In harmony with all the teachings of the day we are taught to pray for the special power of God by which alone we can be made ready to meet our Lord. 

     A.   The Source of Power. 

This is not in ourselves, but in God. In the Salisbury Use this collect is addressed not to the Father, but to Christ, and thus illustrates more completely the subject of the Sunday, viz., “preparation by Christ for Christ,” and the words “come among us” have their true Advent meaning The unseen Presence and power of Christ—His inward Advent, in fact—are the sufficient preparation for us in view of His outward Advent. 
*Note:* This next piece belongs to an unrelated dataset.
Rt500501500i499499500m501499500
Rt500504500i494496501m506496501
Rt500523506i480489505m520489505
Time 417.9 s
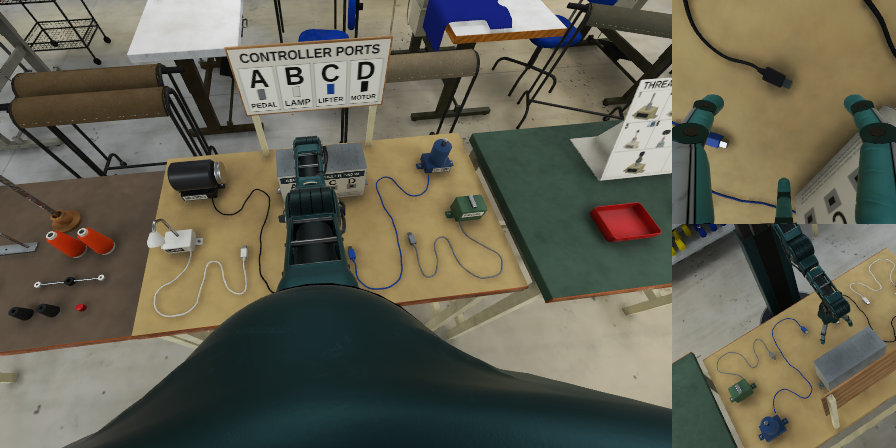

     B.   Our Need of Power. 

We need power to enable us to run the Christian race set before us. We need “bountiful grace” for help against our sins, and “bountiful mercy” to deliver us from our inward inclination to sin—i.e, our “wickedness “—for by these we are sore “let and hindered.”  We need this “speedily,” for our race is nearly run, and “the Lord is at hand.” 

     C.   Our Plea for Power. 

This is “the satisfaction” or atonement of Christ our Lord, by which alone we obtain remission of our sins and are made partakers of the Kingdom of Heaven. By the atonement of Christ we are able to plead both for grace and mercy.